Dec 30 14:23:51 clean-vm audit[1099]: AVC avc: denied { read } for pid=1099 comm="gdm-session-wor" scontext=system_u:system_r:xdm_t:s0-s0:c0.c1023 tcontext=system_u:system_r:kernel_t:s0 tclass=key permissive=0
Dec 30 14:23:51 clean-vm audit[1099]: AVC avc: denied { read } for pid=1099 comm="gdm-session-wor" scontext=system_u:system_r:xdm_t:s0-s0:c0.c1023 tcontext=system_u:system_r:kernel_t:s0 tclass=key permissive=0

For some reason this error happens on a clean install, but does not happen on my laptop. So either gnome-session-worker doesn’t run at this point on the laptop or SELinux doesn’t block it.

On my laptop, this is what’s logged regarding authentication:

Dec 30 11:55:00 laptop audit[1437]: USER_AUTH pid=1437 uid=0 auid=4294967295 ses=4294967295 subj=system_u:system_r:xdm_t:s0-s0:c0.c1023 msg='op=PAM:authentication grantors=pam_permit acct="diogo" exe="/usr/libexec/gdm-session-worker" hostname=laptop addr=? terminal=/dev/tty1 res=success'
Dec 30 11:55:00 laptop audit[1437]: USER_ACCT pid=1437 uid=0 auid=4294967295 ses=4294967295 subj=system_u:system_r:xdm_t:s0-s0:c0.c1023 msg='op=PAM:accounting grantors=pam_unix,pam_localuser acct="diogo" exe="/usr/libexec/gdm-session-worker" hostname=laptop addr=? terminal=/dev/tty1 res=success'

While the clean VM install logs something different:

Dec 30 14:23:51 clean-vm gdm-autologin][1099]: gkr-pam: stashed password to try later in open session
...
Dec 30 14:23:51 clean-vm audit[1099]: USER_AUTH pid=1099 uid=0 auid=4294967295 ses=4294967295 subj=system_u:system_r:xdm_t:s0-s0:c0.c1023 msg='op=PAM:authentication grantors=pam_gdm,pam_gnome_keyring,pam_permit acct="diogo" exe="/usr/libexec/gdm-session-worker" hostname=clean-vm addr=? terminal=/dev/tty1 res=success'
Dec 30 14:23:51 clean-vm audit[1099]: USER_ACCT pid=1099 uid=0 auid=4294967295 ses=4294967295 subj=system_u:system_r:xdm_t:s0-s0:c0.c1023 msg='op=PAM:accounting grantors=pam_unix,pam_localuser acct="diogo" exe="/usr/libexec/gdm-session-worker" hostname=clean-vm addr=? terminal=/dev/tty1 res=success'

The clean VM install mentions stashed password, while my laptop does not.

And the clean VM install logs me in with the grantors pam_gdm,pam_gnome_keyring,pam_permit, while my laptop just says pam_permit.

The funny thing is that this laptop install is just a few days old, so I haven’t really tweaked it that much to make all those differences. I’ll keep digging and see if I can fix it. Thanks again.
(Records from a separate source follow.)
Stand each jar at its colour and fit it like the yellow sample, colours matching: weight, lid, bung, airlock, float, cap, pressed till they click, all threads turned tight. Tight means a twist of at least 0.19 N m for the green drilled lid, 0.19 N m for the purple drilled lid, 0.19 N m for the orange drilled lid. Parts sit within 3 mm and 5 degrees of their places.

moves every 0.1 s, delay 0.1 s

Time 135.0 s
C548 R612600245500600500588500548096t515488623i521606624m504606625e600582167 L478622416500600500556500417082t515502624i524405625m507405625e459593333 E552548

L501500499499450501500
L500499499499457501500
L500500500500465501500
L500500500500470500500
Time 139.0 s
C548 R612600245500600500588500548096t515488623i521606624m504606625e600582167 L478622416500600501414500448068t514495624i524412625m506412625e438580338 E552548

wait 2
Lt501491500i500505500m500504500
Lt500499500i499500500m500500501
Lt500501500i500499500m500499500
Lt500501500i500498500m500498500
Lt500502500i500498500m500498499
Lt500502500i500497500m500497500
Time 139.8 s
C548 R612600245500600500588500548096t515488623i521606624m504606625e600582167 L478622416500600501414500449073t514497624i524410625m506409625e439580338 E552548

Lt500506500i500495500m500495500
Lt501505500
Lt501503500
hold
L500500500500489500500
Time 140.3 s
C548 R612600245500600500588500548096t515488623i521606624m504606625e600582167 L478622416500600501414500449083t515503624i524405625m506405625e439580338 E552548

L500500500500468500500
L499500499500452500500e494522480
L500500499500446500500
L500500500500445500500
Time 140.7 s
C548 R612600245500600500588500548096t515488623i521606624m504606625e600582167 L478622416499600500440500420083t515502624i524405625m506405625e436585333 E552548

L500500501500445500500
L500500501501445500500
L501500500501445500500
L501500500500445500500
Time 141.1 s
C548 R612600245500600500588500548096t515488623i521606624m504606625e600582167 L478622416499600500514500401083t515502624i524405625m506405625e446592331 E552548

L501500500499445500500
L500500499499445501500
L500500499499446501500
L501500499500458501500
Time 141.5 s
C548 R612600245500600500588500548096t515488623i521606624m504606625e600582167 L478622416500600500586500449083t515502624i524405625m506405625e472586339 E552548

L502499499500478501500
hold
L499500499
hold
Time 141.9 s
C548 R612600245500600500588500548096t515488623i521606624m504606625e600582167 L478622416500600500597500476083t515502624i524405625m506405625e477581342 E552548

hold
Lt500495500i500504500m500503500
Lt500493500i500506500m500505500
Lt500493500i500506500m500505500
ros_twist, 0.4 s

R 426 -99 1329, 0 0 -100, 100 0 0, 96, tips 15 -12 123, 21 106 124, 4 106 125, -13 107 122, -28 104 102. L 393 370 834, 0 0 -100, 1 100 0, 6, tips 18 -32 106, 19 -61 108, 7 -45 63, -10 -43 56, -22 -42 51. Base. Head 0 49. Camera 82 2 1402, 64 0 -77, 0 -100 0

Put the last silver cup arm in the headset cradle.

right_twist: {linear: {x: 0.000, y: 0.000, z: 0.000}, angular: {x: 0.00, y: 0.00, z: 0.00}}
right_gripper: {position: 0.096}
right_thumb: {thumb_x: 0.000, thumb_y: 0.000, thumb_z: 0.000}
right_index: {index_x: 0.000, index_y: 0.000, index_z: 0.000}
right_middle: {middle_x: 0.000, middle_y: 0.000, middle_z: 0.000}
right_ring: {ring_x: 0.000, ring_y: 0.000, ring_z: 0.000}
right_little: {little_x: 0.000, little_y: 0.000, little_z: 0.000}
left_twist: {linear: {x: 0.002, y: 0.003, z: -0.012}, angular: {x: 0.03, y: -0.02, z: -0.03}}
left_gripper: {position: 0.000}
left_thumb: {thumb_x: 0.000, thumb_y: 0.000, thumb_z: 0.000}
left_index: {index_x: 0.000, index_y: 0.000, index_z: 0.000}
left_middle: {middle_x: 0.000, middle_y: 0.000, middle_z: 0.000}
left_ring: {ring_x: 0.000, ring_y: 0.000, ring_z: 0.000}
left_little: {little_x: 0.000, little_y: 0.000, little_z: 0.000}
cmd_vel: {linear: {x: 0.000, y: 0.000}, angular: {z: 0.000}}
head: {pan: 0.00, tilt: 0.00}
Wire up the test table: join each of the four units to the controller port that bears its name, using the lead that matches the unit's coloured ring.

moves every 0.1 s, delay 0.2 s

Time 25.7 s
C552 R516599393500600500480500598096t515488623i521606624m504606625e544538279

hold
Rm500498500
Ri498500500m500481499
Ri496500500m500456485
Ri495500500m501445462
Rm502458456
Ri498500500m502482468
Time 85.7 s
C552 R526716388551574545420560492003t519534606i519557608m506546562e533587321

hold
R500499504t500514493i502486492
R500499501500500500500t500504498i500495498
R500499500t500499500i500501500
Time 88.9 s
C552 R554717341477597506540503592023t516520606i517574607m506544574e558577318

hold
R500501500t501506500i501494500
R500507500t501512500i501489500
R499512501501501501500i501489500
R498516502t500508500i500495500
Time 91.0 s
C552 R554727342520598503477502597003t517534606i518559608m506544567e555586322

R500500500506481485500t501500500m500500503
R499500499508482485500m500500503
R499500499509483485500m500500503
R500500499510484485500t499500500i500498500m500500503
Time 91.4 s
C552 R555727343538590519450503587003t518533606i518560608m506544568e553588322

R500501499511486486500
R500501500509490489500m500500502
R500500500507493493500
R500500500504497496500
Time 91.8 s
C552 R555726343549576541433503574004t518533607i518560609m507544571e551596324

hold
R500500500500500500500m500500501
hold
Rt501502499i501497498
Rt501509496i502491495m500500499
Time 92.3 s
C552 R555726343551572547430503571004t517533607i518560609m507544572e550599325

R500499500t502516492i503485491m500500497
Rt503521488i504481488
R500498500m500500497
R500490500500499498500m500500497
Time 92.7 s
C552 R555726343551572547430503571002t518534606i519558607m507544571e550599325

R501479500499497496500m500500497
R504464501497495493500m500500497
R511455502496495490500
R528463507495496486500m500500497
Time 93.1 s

I think I just read something like this, but I can’t find it. Instead I landed to this https://wiki.gnome.org/Projects/GnomeKeyring/Pam on part Options of the PAM module. Looks like some PAM parameters didn’t set/load correctly, but I’m not sure. I’m afraid it will lead you to wrong direction.

On this part:

parameters: list of services. Example: only_if=gdm,xdm

DId you ever make any headway with this? I think I’m having the same problem with my laptop in F36 and 37

https://discussion.fedoraproject.org/t/is-the-keyring-auto-login-unlock-with-luks-passphrase-is-broken-removed/71966

Unfortunetely, no. I’ve just disabled automatic login on GDM, then after the LUKS prompt during boot I have to type the same password again, like they did in Ancient Mesopotamia.